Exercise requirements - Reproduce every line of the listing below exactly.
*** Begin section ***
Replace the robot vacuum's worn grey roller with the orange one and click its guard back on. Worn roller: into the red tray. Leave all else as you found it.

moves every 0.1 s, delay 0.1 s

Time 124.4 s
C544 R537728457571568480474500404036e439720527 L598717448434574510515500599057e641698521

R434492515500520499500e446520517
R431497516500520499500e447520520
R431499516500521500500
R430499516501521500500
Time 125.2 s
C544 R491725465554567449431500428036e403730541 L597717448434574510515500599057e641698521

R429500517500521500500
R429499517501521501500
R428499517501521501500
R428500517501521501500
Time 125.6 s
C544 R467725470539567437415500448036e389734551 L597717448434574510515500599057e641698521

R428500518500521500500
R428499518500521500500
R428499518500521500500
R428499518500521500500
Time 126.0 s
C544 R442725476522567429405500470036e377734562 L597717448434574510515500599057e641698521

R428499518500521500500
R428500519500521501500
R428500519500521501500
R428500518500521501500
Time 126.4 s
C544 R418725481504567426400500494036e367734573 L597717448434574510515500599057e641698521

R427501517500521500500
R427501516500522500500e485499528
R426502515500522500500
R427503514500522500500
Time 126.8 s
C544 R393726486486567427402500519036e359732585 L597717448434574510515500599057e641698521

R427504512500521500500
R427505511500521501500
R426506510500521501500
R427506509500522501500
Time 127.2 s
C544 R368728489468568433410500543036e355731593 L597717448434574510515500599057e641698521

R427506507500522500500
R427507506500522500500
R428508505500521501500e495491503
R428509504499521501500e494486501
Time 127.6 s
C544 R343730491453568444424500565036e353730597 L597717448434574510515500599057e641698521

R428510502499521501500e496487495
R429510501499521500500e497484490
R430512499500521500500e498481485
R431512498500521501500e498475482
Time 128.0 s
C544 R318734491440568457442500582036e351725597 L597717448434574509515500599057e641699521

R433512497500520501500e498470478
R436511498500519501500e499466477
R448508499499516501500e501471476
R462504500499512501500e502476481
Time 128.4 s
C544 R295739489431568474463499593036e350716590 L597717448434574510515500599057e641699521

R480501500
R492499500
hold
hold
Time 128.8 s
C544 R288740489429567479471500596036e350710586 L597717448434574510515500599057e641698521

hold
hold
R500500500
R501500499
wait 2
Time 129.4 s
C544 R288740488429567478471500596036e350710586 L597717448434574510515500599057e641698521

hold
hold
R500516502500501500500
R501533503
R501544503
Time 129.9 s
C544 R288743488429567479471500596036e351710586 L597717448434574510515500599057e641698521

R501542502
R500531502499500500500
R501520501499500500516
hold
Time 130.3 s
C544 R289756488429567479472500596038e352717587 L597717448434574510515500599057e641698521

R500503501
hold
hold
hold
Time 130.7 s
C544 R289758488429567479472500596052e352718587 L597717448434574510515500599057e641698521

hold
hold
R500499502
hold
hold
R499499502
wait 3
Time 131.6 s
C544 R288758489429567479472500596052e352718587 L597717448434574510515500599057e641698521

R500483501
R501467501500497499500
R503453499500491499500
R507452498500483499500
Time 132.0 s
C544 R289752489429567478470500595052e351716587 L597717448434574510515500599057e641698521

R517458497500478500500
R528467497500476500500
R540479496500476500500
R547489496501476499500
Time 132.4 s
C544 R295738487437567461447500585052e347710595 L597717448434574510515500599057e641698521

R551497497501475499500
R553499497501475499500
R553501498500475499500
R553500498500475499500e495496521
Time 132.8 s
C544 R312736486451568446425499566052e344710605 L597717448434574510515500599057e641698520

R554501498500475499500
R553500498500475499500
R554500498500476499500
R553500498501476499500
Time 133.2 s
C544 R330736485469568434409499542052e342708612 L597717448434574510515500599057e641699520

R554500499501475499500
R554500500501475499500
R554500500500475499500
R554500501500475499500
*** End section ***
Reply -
Replace the robot vacuum's worn grey roller with the orange one and click its guard back on. Worn roller: into the red tray. Leave all else as you found it.

moves every 0.1 s, delay 0.1 s

Time 124.4 s
C544 R537728457571568480474500404036e439720527 L598717448434574510515500599057e641698521

R434492515500520499500e446520517
R431497516500520499500e447520520
R431499516500521500500
R430499516501521500500
Time 125.2 s
C544 R491725465554567449431500428036e403730541 L597717448434574510515500599057e641698521

R429500517500521500500
R429499517501521501500
R428499517501521501500
R428500517501521501500
Time 125.6 s
C544 R467725470539567437415500448036e389734551 L597717448434574510515500599057e641698521

R428500518500521500500
R428499518500521500500
R428499518500521500500
R428499518500521500500
Time 126.0 s
C544 R442725476522567429405500470036e377734562 L597717448434574510515500599057e641698521

R428499518500521500500
R428500519500521501500
R428500519500521501500
R428500518500521501500
Time 126.4 s
C544 R418725481504567426400500494036e367734573 L597717448434574510515500599057e641698521

R427501517500521500500
R427501516500522500500e485499528
R426502515500522500500
R427503514500522500500
Time 126.8 s
C544 R393726486486567427402500519036e359732585 L597717448434574510515500599057e641698521

R427504512500521500500
R427505511500521501500
R426506510500521501500
R427506509500522501500
Time 127.2 s
C544 R368728489468568433410500543036e355731593 L597717448434574510515500599057e641698521

R427506507500522500500
R427507506500522500500
R428508505500521501500e495491503
R428509504499521501500e494486501
Time 127.6 s
C544 R343730491453568444424500565036e353730597 L597717448434574510515500599057e641698521

R428510502499521501500e496487495
R429510501499521500500e497484490
R430512499500521500500e498481485
R431512498500521501500e498475482
Time 128.0 s
C544 R318734491440568457442500582036e351725597 L597717448434574509515500599057e641699521

R433512497500520501500e498470478
R436511498500519501500e499466477
R448508499499516501500e501471476
R462504500499512501500e502476481
Time 128.4 s
C544 R295739489431568474463499593036e350716590 L597717448434574510515500599057e641699521

R480501500
R492499500
hold
hold
Time 128.8 s
C544 R288740489429567479471500596036e350710586 L597717448434574510515500599057e641698521

hold
hold
R500500500
R501500499
wait 2
Time 129.4 s
C544 R288740488429567478471500596036e350710586 L597717448434574510515500599057e641698521

hold
hold
R500516502500501500500
R501533503
R501544503
Time 129.9 s
C544 R288743488429567479471500596036e351710586 L597717448434574510515500599057e641698521

R501542502
R500531502499500500500
R501520501499500500516
hold
Time 130.3 s
C544 R289756488429567479472500596038e352717587 L597717448434574510515500599057e641698521

R500503501
hold
hold
hold
Time 130.7 s
C544 R289758488429567479472500596052e352718587 L597717448434574510515500599057e641698521

hold
hold
R500499502
hold
hold
R499499502
wait 3
Time 131.6 s
C544 R288758489429567479472500596052e352718587 L597717448434574510515500599057e641698521

R500483501
R501467501500497499500
R503453499500491499500
R507452498500483499500
Time 132.0 s
C544 R289752489429567478470500595052e351716587 L597717448434574510515500599057e641698521

R517458497500478500500
R528467497500476500500
R540479496500476500500
R547489496501476499500
Time 132.4 s
C544 R295738487437567461447500585052e347710595 L597717448434574510515500599057e641698521

R551497497501475499500
R553499497501475499500
R553501498500475499500
R553500498500475499500e495496521
Time 132.8 s
C544 R312736486451568446425499566052e344710605 L597717448434574510515500599057e641698520

R554501498500475499500
R553500498500475499500
R554500498500476499500
R553500498501476499500
Time 133.2 s
C544 R330736485469568434409499542052e342708612 L597717448434574510515500599057e641699520

R554500499501475499500
R554500500501475499500
R554500500500475499500
R554500501500475499500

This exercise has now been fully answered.